Notes on genomics APIs #3: SolveBio
This is the third in a short series of posts with notes on different genomics APIs. The first post, which was about the One Codex API, can be found here, and the second one, about Google Genomics, can be found here.
SolveBio “delivers the critical reference data used by hospitals and companies to run genomic applications”, according to their web page. They focus on clinical genomics and on helping developers who need to access various data sources in a programmatic way. Their curated data library provides access to (as of February 2015) “over 300 datasets for genomics, proteomics, literature annotation, variant-disease relationships, and more.) Some examples of those datasets are the ClinVar disease gene database from NIH, the Somatic Mutations dataset from The Cancer Genome Atlas, and the COSMIC catalogue of somatic mutations in cancer.
SolveBio offers a RESTful API with Python and Ruby clients already available and an R client under development. The Getting Started Guide really tells you most of what you need to know to use it, but let’s try it out here on this blog anyway!

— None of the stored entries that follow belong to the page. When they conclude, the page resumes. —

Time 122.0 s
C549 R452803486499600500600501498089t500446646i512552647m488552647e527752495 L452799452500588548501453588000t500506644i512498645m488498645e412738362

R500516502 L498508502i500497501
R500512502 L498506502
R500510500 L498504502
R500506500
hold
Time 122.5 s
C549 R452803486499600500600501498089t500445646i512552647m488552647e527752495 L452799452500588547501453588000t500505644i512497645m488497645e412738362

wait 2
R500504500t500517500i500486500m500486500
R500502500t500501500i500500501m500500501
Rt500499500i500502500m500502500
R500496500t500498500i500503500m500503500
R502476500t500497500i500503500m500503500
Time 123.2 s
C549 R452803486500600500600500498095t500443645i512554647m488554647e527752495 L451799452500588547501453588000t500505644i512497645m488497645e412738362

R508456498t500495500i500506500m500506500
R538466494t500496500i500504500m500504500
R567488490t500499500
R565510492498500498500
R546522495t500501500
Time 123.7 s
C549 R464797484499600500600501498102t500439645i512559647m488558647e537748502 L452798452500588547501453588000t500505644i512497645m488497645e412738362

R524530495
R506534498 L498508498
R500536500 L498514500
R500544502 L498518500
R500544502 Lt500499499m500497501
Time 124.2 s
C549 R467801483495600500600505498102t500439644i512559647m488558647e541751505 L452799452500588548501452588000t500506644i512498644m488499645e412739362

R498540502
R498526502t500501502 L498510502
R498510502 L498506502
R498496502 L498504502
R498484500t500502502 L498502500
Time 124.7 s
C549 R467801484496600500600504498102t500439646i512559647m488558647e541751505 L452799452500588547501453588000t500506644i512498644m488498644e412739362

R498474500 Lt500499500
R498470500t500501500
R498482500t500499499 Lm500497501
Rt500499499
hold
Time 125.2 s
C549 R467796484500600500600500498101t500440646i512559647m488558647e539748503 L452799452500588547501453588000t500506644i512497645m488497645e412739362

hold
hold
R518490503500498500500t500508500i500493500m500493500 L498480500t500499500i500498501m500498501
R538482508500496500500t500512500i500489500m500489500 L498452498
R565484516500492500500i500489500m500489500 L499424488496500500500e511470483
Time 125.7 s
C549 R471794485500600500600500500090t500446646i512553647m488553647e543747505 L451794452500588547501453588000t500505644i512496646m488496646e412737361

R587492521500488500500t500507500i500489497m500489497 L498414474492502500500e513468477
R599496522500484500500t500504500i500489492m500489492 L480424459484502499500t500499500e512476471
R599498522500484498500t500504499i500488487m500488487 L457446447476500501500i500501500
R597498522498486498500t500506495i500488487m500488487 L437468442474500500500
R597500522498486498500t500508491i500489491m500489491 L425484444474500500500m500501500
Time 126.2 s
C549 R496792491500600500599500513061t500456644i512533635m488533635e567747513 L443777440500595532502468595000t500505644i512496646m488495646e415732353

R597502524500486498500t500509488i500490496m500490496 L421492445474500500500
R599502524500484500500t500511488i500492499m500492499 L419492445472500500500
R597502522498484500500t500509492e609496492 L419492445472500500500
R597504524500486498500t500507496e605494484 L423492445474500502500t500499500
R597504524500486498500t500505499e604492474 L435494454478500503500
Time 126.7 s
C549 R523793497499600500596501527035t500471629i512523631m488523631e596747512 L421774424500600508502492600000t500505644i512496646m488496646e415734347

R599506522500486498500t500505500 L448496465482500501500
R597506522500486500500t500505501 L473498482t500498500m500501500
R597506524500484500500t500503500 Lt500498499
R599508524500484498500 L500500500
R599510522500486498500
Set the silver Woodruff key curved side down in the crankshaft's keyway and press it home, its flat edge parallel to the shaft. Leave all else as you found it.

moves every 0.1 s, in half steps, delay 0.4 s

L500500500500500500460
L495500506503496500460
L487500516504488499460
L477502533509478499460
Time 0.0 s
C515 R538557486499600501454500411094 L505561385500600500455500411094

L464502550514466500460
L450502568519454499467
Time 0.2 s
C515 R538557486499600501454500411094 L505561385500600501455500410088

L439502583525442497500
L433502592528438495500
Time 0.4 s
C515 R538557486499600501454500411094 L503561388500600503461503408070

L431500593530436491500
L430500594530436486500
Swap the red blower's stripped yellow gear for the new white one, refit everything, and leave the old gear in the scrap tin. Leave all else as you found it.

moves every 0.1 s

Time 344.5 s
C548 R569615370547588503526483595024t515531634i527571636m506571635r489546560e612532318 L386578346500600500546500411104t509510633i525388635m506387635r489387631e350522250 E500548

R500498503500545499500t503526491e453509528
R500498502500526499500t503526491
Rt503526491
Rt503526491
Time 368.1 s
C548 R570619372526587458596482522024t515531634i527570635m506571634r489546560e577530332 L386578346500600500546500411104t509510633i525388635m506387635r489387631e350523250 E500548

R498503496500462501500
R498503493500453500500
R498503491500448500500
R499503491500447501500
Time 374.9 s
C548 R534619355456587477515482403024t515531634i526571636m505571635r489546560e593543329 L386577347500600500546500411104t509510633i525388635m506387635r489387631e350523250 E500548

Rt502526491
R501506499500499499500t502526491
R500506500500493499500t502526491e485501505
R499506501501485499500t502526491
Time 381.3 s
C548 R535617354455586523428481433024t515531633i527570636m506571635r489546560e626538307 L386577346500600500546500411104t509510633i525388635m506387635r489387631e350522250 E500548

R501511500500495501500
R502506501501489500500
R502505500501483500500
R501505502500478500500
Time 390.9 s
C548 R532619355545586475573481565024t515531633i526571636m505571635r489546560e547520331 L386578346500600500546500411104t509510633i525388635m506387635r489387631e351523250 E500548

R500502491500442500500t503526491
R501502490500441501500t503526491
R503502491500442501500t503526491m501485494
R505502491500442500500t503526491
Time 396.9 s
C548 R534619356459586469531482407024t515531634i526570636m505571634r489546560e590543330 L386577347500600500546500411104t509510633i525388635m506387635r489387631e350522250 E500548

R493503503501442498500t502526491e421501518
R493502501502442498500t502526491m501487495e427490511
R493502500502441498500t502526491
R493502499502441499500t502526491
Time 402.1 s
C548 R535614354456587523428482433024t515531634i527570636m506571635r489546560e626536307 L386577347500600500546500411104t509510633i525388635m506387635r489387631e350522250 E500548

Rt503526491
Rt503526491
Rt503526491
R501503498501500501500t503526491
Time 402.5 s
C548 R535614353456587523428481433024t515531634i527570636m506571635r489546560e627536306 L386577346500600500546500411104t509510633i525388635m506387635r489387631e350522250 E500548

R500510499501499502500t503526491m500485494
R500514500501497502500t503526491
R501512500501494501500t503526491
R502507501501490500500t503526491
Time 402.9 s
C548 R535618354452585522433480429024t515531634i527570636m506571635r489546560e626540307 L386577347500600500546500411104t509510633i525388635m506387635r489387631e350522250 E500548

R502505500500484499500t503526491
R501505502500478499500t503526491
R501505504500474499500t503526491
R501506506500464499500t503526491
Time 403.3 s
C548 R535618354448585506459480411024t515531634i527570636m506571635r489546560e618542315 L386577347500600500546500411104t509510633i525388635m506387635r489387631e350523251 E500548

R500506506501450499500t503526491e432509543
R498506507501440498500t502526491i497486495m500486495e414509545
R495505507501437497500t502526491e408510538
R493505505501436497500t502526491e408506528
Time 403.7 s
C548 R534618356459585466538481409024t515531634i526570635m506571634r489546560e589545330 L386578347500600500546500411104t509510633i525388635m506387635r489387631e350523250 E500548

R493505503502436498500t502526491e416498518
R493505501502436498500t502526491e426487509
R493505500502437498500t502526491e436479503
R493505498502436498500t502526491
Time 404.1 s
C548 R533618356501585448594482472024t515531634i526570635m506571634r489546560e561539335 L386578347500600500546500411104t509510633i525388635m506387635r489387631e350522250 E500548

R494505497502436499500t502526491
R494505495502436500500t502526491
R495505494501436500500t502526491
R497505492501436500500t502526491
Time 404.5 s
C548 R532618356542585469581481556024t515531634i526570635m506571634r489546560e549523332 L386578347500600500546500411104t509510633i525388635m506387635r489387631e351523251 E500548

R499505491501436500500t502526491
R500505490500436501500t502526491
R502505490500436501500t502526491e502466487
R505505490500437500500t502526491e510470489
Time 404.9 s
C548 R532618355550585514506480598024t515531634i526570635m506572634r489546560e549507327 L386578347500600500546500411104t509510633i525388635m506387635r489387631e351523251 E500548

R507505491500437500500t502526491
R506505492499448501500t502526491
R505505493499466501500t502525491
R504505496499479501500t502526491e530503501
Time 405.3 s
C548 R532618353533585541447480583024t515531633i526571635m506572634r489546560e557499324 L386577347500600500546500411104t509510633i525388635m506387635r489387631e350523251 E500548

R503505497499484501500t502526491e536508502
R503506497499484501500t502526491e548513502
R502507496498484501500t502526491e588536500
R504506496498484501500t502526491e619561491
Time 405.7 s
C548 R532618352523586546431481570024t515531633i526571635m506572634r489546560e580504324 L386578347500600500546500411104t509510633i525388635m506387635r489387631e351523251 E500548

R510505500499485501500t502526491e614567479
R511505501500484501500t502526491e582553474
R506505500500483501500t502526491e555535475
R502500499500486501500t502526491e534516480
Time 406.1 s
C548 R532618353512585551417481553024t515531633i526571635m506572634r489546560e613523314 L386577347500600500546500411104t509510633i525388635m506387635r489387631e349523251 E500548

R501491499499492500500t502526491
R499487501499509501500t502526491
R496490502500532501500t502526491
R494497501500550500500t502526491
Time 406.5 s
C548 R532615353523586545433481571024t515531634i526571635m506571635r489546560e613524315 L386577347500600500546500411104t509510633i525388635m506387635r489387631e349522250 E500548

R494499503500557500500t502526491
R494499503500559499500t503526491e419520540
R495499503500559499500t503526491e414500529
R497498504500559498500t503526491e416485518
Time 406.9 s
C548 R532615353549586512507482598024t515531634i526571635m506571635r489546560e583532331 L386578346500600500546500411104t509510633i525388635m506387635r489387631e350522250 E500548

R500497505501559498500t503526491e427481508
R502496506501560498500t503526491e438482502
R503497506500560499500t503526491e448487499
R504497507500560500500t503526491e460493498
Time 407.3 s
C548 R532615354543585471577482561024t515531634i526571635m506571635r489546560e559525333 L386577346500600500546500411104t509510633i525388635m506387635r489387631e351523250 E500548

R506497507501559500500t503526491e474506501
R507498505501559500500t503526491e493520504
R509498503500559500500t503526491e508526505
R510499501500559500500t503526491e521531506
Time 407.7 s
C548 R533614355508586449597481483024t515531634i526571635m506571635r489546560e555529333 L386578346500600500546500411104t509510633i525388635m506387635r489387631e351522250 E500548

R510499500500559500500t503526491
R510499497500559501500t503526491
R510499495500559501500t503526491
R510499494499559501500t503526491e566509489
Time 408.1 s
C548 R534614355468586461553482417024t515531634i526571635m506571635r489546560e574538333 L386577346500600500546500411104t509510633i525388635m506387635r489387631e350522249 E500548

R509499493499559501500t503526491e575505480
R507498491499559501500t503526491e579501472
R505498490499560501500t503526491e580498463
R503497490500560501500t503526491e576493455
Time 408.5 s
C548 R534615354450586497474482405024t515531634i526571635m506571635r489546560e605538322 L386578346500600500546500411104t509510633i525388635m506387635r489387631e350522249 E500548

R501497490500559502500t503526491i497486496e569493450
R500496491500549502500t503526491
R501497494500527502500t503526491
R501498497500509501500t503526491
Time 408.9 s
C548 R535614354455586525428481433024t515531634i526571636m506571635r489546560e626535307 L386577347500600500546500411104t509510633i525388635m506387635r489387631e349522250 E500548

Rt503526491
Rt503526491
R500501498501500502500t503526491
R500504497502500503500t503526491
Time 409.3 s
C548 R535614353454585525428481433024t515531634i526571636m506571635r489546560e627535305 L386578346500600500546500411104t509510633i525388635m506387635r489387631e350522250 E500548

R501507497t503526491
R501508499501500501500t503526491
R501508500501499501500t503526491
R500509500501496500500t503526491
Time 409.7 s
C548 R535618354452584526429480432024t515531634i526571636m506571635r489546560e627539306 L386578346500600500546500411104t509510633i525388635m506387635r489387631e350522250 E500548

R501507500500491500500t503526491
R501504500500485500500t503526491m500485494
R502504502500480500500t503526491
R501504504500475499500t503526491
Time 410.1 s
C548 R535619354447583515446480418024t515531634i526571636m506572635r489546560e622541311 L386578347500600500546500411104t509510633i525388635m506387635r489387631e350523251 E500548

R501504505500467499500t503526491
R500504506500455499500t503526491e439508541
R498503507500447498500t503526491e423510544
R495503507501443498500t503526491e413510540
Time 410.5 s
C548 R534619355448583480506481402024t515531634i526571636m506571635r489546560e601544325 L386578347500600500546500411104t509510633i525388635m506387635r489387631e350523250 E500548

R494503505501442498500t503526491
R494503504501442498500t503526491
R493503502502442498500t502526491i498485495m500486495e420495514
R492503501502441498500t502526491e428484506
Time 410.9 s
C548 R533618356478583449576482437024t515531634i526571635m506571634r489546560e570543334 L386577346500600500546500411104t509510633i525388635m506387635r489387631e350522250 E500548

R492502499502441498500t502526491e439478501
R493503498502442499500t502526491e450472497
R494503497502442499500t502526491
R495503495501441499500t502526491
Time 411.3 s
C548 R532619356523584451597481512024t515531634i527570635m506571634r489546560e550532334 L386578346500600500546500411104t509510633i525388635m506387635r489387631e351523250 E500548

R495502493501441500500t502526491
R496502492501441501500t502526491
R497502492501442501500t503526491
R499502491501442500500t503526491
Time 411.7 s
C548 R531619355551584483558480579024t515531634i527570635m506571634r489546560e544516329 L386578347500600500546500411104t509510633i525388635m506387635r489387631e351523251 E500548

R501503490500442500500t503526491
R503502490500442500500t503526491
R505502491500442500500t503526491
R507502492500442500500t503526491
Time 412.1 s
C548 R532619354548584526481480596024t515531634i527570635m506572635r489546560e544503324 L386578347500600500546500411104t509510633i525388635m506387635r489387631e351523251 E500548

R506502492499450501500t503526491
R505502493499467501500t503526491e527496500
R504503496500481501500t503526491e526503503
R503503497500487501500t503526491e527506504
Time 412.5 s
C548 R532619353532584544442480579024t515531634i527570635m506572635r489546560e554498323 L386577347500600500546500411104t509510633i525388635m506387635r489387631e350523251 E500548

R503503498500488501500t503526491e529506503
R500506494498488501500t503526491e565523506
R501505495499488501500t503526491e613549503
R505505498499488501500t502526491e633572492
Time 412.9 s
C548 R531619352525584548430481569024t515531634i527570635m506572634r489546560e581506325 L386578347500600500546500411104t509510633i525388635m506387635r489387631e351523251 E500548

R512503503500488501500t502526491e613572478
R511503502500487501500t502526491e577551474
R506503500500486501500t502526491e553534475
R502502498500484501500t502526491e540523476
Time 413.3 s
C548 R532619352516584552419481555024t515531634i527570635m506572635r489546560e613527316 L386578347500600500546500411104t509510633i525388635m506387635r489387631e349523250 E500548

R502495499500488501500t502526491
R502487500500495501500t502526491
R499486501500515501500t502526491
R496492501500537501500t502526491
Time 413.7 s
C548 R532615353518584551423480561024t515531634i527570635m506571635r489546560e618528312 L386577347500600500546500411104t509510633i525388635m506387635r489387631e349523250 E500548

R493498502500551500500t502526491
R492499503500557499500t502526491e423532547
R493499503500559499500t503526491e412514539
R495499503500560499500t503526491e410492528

You should, of course, start by signing up for a free account. After that, it’s time to get the client. I will use the Python one in this post. It can be installed by giving this command:
curl -skL install.solvebio.com/python | bash
You can also install it with pip.
Now you will need to login. This will prompt you for your email and password that you registered when signing up.
At this point you can view a useful tutorial by giving
solvebio tutorial. The tutorial explains the concept of depositories, which are versioned containers for data sets. For instance (as explained in the docs), there is a ClinVar depository which (as of version 3.1.0) has three datasets: ClinVar, Variants, and Submissions. Each dataset within a depository is designed for a specific use-case. For example, the Variants dataset contains data on genomic variants, and supports multiple genome builds.
Now start the interactive SolveBio shell. This shell (in case you followed the instructions above) is based on iPython.
In a similar way, you can view all the data sets with
Dataset.all(latest=True) to view only the latest additions.
To work with a data set, you need to ‘retrieve’ it with a command like:
ds = Dataset.retrieve('ClinVar/3.1.0-2015-01-13/Variants')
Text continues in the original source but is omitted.